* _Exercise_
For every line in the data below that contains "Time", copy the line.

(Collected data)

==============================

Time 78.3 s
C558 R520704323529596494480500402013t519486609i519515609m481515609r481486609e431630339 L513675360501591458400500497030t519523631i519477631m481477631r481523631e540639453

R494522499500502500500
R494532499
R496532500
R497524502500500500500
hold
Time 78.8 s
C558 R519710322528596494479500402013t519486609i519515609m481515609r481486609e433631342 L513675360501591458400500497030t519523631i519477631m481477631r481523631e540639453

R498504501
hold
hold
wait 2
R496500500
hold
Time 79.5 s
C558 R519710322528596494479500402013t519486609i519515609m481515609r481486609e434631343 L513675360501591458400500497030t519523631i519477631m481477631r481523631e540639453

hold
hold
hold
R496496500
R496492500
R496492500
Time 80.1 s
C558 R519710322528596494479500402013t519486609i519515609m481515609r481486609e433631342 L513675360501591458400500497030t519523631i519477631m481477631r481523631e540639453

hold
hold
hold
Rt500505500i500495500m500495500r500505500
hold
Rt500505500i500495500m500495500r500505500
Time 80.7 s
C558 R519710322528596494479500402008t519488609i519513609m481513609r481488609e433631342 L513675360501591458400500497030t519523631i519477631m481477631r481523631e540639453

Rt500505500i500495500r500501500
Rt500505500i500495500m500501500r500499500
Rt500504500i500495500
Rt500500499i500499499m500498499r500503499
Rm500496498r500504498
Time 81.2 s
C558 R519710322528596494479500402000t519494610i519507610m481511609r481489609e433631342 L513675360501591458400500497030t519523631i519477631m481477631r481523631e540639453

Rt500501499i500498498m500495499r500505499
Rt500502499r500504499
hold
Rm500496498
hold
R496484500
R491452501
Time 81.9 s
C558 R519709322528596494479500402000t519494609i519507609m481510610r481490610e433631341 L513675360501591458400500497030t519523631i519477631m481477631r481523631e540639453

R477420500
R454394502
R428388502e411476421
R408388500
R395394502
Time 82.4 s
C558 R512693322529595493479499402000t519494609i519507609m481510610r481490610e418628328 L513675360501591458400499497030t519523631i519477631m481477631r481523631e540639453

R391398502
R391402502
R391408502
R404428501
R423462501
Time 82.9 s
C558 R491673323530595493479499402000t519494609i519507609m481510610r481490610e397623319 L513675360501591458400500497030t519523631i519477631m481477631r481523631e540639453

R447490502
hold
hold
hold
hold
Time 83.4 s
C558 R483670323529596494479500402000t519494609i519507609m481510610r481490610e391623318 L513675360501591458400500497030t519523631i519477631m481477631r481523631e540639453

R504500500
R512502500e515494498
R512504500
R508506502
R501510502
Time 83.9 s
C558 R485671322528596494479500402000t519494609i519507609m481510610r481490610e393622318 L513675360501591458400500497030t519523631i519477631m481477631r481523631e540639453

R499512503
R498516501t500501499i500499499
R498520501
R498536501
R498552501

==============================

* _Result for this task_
Time 78.3 s
Time 78.8 s
Time 79.5 s
Time 80.1 s
Time 80.7 s
Time 81.2 s
Time 81.9 s
Time 82.4 s
Time 82.9 s
Time 83.4 s
Time 83.9 s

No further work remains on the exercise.